Director: James H. Prestegard.
Access and use
Access is restricted by licensing agreement.
Summary
This dissertation describes the development and application of Nuclear Magnetic Resonance (NMR) methods, that rely on the measurement of residual dipolar couplings in partially aligned systems for studying protein structure, protein-ligand binding and internal dynamics.
We present a procedure, based on an order matrix analysis of two independent sets of residual dipolar data, that allows rapid determination of relative molecular fragment orientation, without the need for any other long-range structural constraints. The relative geometry of two molecular fragments in the protein rubredoxin determined using this procedure is in excellent agreement with the available X-ray structure. We also introduce residual dipolar coupling NMR methodology for determining the relative orientation of domains in homomultimeric systems possessing certain types of molecular symmetry.
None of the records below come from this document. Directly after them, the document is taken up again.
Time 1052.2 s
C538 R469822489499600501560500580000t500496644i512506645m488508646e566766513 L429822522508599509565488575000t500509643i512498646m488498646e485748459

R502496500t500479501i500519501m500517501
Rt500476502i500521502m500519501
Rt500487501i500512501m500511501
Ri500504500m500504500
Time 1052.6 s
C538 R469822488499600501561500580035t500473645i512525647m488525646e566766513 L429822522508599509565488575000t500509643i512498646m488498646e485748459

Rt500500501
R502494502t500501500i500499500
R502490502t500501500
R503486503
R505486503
Residual dipolar coupling methodology has also been developed for determining bound conformations of protein ligands in exchanging systems, with specific application to protein-carbohydrate interactions. The relative geometry of 13C-isotropically enriched (alpha-methyl-mannose bound to unlabelled, 54 kDa homotrimeric Mannose Binding Protein (MBP) has been determined using residual dipolar couplings measured in alpha-methylmannose and considerations of the 3-fold rotational molecular symmetry in MBP. The determined geometry deviates from that determined using available solid-state models and molecular modeling by ∼40°. Possible reasons for this deviation are discussed, and the methodology extended for future application to unlabelled ligands.
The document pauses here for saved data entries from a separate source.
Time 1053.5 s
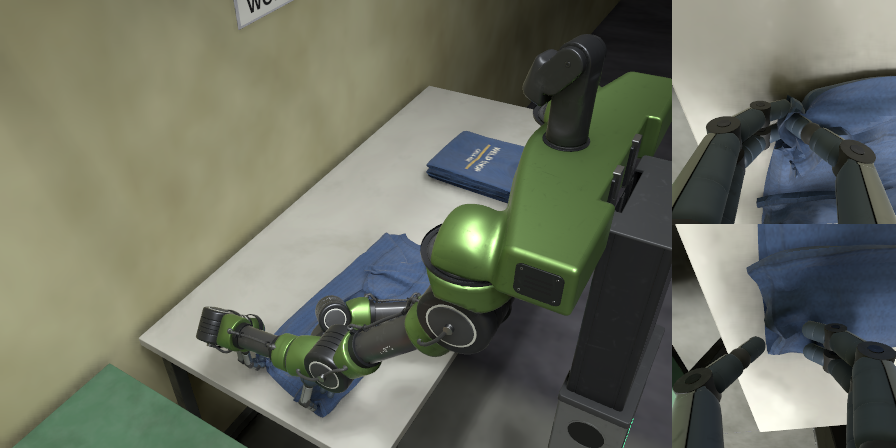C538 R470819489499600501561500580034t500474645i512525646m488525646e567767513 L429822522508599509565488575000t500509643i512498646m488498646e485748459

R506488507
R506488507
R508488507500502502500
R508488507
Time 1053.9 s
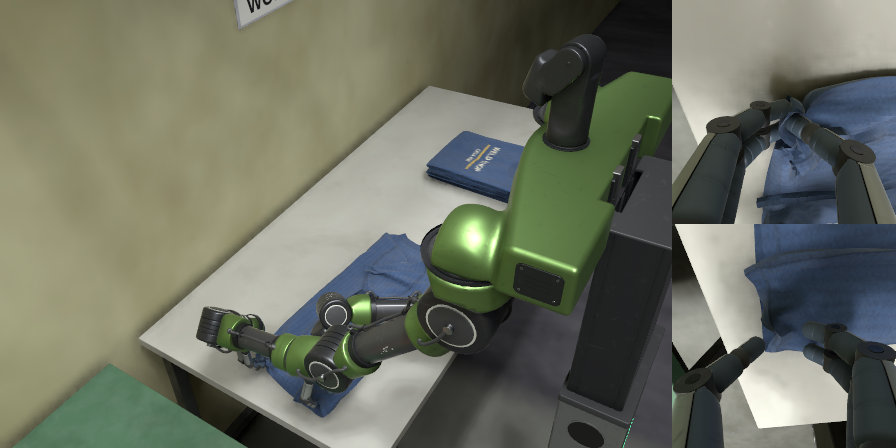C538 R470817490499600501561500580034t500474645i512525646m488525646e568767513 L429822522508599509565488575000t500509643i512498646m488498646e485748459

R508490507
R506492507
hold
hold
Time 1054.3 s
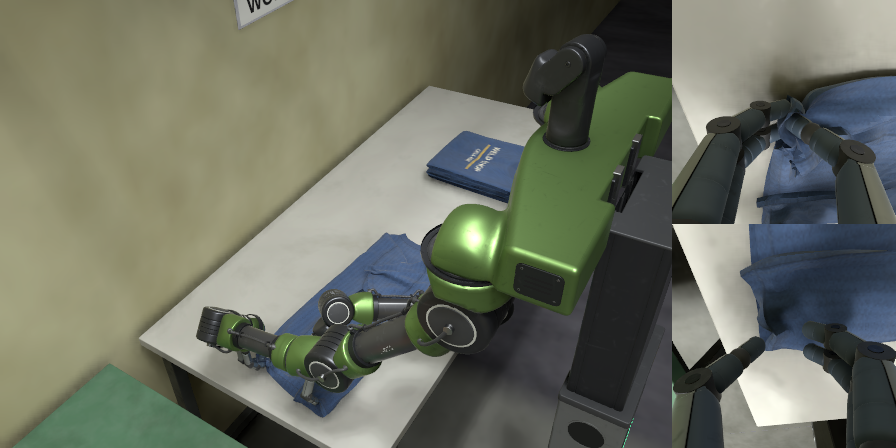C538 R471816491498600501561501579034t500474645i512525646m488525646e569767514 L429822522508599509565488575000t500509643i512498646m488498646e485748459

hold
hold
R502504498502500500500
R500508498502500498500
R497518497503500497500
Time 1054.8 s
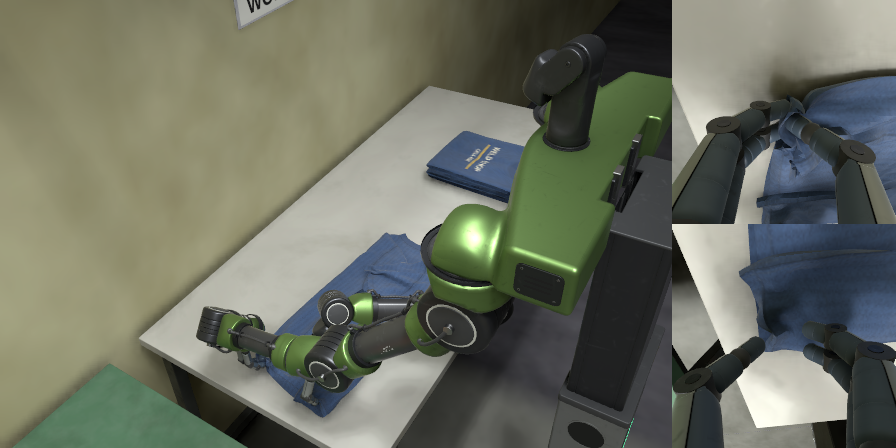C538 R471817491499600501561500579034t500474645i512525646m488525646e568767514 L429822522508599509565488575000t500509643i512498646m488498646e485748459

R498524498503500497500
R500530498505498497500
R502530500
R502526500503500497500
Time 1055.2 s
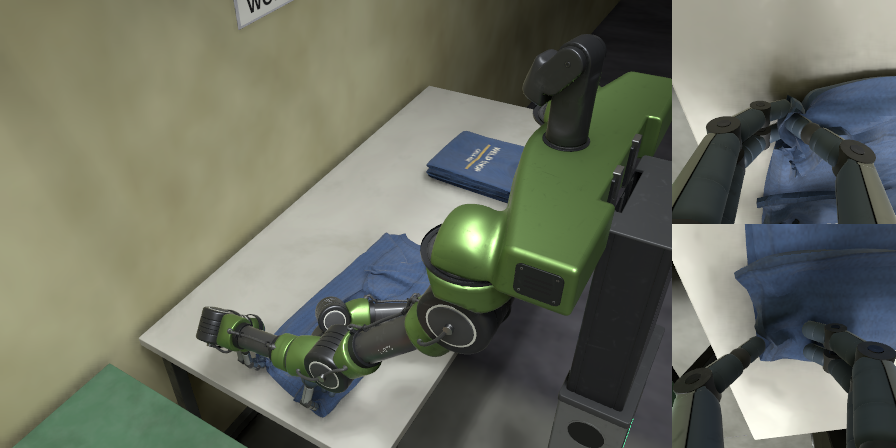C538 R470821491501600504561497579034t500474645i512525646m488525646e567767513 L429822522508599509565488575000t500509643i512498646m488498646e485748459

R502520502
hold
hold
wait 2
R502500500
We have examined, both theoretically, and experimentally, the effects of internal motion on residual dipolar couplings and the ramifications of these effects on structural analysis. We demonstrate that an order matrix analysis of dipolar data measured in rigid molecular fragments can be used to characterize both the anisotropy, and the amplitude, of internal motions that exist between fragments. At the limit of moderate amplitude, this order matrix analysis can also be used for assembling fragments into a meaningful average structure. Application of this protocol on residual dipolar couplings measured in cyanometinyoglobin indicates that helices in cyanometmyoglobin undergo variable levels of slow internal motions (ms-mus timescales), with helix F undergoing extensive isotropic internal motions, and helix E being largely rigid. The protein fold determined from dipolar data using this protocol is in excellent agreement with the X-ray structure, despite the presence of internal motions.
Format
Books / Online / Dissertations & Theses
Language
English
Added to Catalog
July 12, 2011
Thesis note
Thesis (Ph.D.)--Yale University, 2000.
Also listed under
Yale University.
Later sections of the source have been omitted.